Posted by Rob Moir on 2.18.09 at 6:39
Time for citizen action to prevent the destruction of yet another river. Where is the ELF when we need them?
Posted by reg on 2.18.09 at 10:29
Stephanie Kraft has written an insightful piece about this unusually biased process, and it was right of her to point out how state money is being spent on cross-purposes. How true that is. Some of the environmental groups who should have been front and center on this have instead been MIA for four years because they believed the developers numbers (which have now been proven to be full of errors in the developers' favor and to the detriment of the fishery). The Division of Fisheries and Wildlife was the main agent who went around selling this bad science to the Atlantic Salmon Federation and other groups. Still no one has heard from these critically important groups, even though this hearing officer has introduced unprecedented illegalities in the adjudicatory proceeding has embarrassed the DEP and the Governor from Springfield to Boston and beyond.
Posted by Jana Chicoine on 2.18.09 at 16:46
Clearly DEP and EOEEA could care less about the effects on the river from this plant. Then try to figure out where the wood is coming from to feed this plant. HINT: Look at the ramped up logging plans on our public lands, using clearcutting and other even aged forms of management, which damage the ecology of the forest permanently. Now, where are the enviro groups???
Posted by Ray on 2.18.09 at 18:47
I am greatly cocern that the DEP has seen fit to throw out anyones testimony. Isn't that the purpose of a hearing?

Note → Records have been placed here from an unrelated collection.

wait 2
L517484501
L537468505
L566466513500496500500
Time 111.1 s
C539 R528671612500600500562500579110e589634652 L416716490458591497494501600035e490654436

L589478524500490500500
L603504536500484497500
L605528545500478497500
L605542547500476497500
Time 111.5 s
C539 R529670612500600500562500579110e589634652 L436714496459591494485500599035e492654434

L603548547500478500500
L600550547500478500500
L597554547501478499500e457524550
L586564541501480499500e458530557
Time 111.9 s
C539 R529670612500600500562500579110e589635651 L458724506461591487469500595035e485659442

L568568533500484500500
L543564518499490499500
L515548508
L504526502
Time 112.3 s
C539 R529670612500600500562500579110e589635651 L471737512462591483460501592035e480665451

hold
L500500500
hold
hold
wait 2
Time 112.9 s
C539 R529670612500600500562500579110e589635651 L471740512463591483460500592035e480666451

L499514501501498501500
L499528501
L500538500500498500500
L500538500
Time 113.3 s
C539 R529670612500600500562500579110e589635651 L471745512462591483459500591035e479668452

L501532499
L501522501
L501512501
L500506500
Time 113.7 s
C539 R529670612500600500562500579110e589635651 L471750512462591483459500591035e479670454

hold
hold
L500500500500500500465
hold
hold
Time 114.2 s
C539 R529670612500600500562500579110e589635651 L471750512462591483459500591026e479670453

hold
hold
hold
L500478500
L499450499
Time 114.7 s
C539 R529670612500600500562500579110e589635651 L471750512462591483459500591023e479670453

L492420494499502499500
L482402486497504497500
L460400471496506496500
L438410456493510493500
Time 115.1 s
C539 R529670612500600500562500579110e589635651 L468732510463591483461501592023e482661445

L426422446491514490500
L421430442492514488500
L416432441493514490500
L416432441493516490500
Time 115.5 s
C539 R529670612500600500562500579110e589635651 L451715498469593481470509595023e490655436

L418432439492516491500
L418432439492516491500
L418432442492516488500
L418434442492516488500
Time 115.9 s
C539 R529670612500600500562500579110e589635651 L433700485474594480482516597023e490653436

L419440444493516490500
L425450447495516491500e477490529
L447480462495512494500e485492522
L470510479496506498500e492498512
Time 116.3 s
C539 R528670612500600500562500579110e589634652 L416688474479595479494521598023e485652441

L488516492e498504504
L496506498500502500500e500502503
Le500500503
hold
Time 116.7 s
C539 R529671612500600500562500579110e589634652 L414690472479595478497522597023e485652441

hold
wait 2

Posted by concerned citizen on 2.19.09 at 5:42
The Valley Advocate has done a commendable job bringing to light the DEP's current attitude toward protecting our rivers: it is one of blatant disregard for river ecology in favor of business. DEP has no evidence to show that this water withdrawal will be safe for the River. In addition, the hearing appeal process has been biased and indefensible. Its all about the money: the environmental groups and citizen testimony shows Russell Biomass will make a $1 billion dollar profit over 30 years - and they get to take the public's Westfield River water for free. Moreover, the company logs its own land so the trees that would otherwise be sequestering carbon are cut and burned and Russell Biomass has a free source of wood, too. The company asked DEP to throw out the citizen's testimony and the DEP gladly complied. I do need to correct one point in the article: Rushing Rivers isn't a party to the case so I don't represent them. Dr. Parasiewicz is providing testimony for my clients. Thank you Stephanie Kraft.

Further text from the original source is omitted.